Bruce Perens is a computer programmer and advocate in the open source community. He created the Open Source Definition and published the first formal announcement and manifesto of open source. He co-founded the Open Source Initiative with Eric S. Raymond.
In 2005, Perens represented Open Source at the United Nations World Summit on the Information Society, at the invitation of the United Nations Development Program. He has appeared before national legislatures and is often quoted in the press, advocating for open source and the reform of national and international technology policy.

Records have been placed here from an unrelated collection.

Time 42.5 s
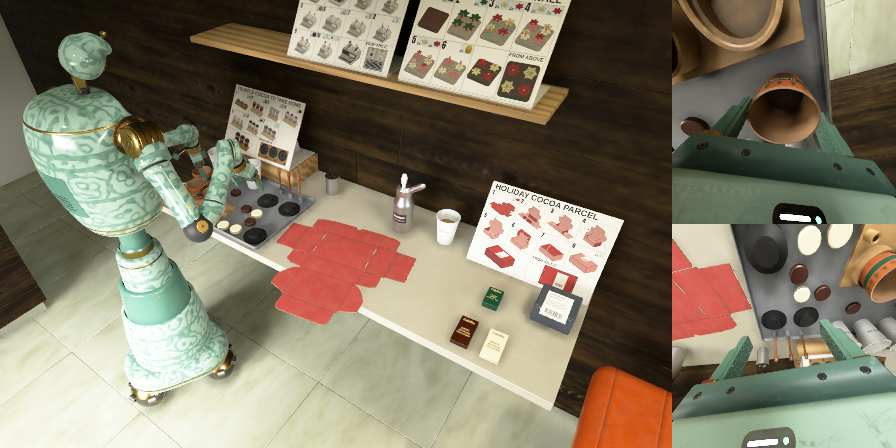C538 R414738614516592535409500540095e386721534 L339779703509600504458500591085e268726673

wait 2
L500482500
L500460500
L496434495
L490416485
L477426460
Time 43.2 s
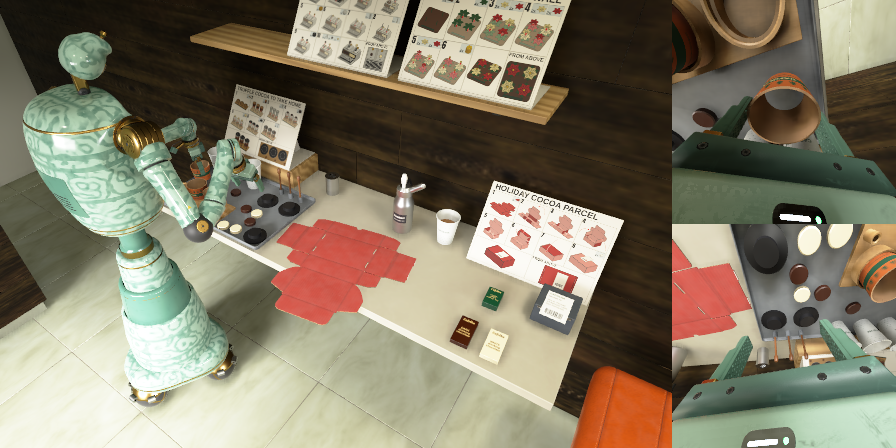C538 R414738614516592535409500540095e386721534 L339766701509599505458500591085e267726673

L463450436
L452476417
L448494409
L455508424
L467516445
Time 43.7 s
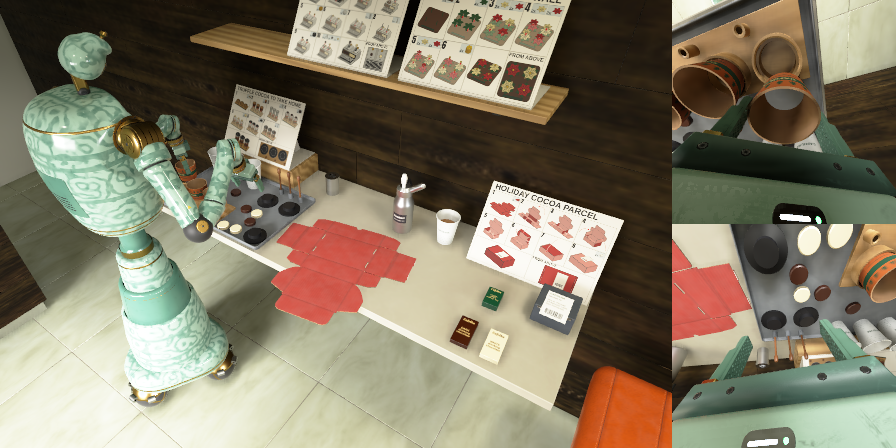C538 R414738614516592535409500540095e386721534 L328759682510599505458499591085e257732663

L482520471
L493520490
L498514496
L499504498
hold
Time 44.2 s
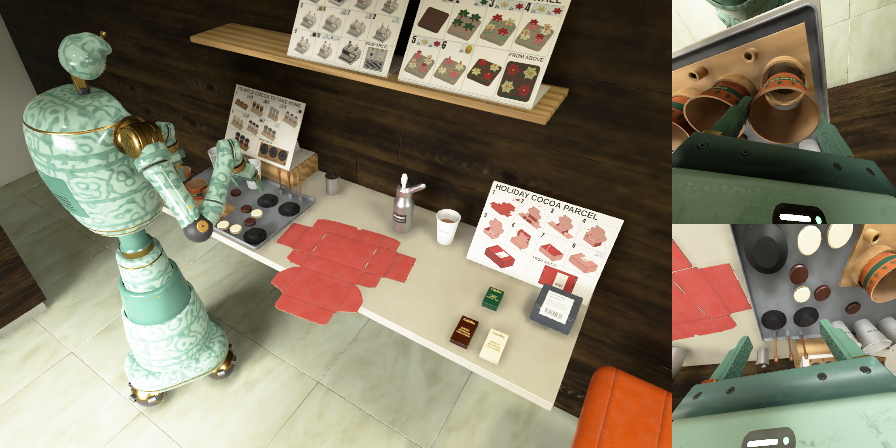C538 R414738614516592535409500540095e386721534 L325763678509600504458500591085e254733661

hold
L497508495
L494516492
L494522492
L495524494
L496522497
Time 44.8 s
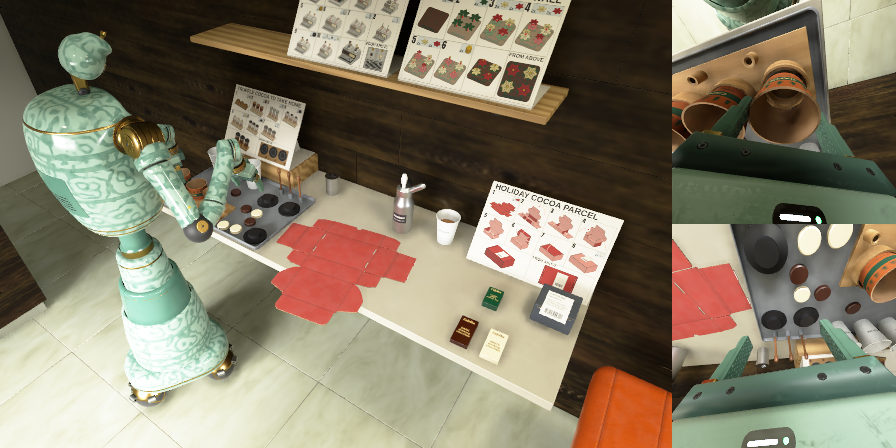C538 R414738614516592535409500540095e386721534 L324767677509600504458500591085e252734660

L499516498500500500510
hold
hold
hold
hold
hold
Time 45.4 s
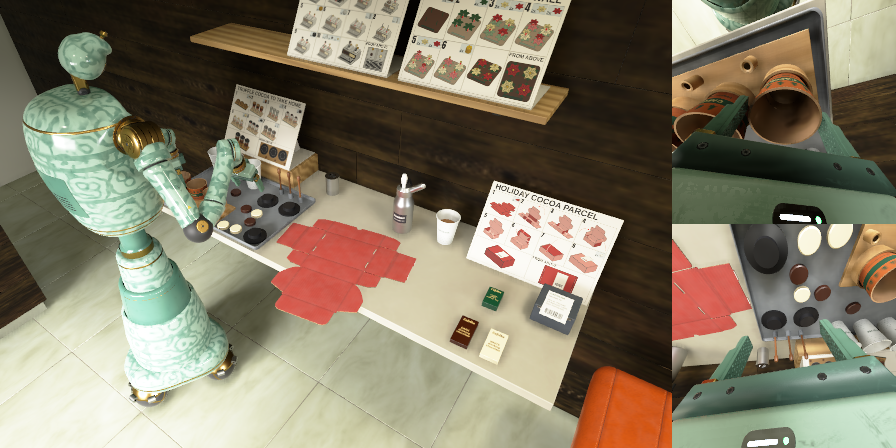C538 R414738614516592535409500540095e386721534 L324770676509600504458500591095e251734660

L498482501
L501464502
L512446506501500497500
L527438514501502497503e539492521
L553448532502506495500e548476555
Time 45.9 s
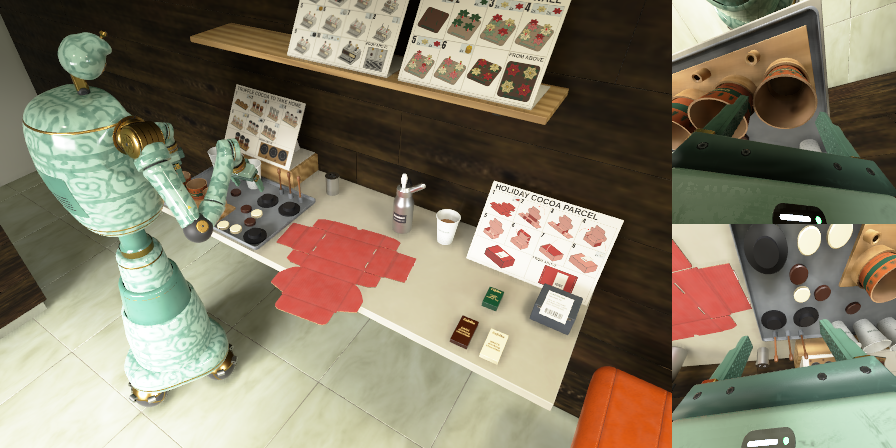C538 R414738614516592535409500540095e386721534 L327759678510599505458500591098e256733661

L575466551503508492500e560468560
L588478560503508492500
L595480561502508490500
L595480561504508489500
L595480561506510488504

Perens poses Open Source as a means of marketing the free software philosophy of Richard Stallman to business people who are more concerned with profit than freedom, and claims that open source and free software are only two ways of talking about the same phenomenon. This differs from Stallman and Raymond. Perens postulates an economic theory for business use of Open Source in his paper The Emerging Economic Paradigm of Open Source and his speech Innovation Goes Public. This differs from Raymond's theory in The Cathedral and the Bazaar, which having been written before there was much business involvement in open source, explains open source as a consequence of programmer motivation and leisure.
Perens is a former Debian Project Leader, a founder of Software in the Public Interest, founder and first project leader of the Linux Standard Base project, the initial author of BusyBox, and founder of the UserLinux project. Perens also has a book series with Prentice Hall PTR called the Bruce Perens' Open Source Series. He is an avid amateur radio enthusiast (callsign K6BP) and maintains technocrat.net, which he styles 'a more mature forum than Slashdot'. He is also the founder of No Code International which is an organization whose primary purpose was to eliminate morse code proficiency as a requirement to obtain an amateur radio license. This goal has been reached with the removal of code requirements from international law (International Telecommunications Union treaty provision S25.5), the new "code-free" rules introduced on 2007-02-23, and similar legal changes in almost all nations worldwide.
Perens left OSI a year after co-founding it, with reasons explained in an email titled " It's Time to Talk About Free Software Again". In February 2008, for the 10th anniversary of the Open Source, Perens has published an interesting message to the community called State of Open Source Message: A New Decade For Open Source For the same event, the 10th anniversary of Open Source, the ezine RegDeveloper has published an interesting interview with Bruce Perens where he revives an updated view on the past and the future, and the dangers of the Open Source, especially the useless proliferation of OSI approved licenses and the strength of the GPL 3. In addition, the interview covers Linus' refusal to adopt the GPLv3 for the Linux kernel. In this Linux.com interview, Perens discusses how he became involved in Open Source, and what keeps him involved today.
He was an employee of SourceLabs from June 2005 until December 2007. He is currently CEO of Kiloboot.
The original announcement of the Open Source Definition was made on February 9, 1998 on Slashdot and elsewhere. The earliest known text of the definition is from Linux Gazette on February 10, 1998.
Today, Perens is still active in representing open source to the world and advising several national governments and multinational corporations regarding Open Source. In 2007 some of his government advisory roles included: a meeting with the President of the Chamber of Deputies (the lower house of parliament) in Italy and testimony to the Culture Committee of the Chamber of Deputies; a keynote speech at the foundation of Norway's Open Source Center, following Norway's Minister of Governmental Reform (Perens is on the advisory board of the center); he provided input on the revision of the European Interoperability Framework; and he was keynote speaker at a European Commission conference on ''Digital Business Ecosystems at the Centre Borschette, Brussels, on November 7.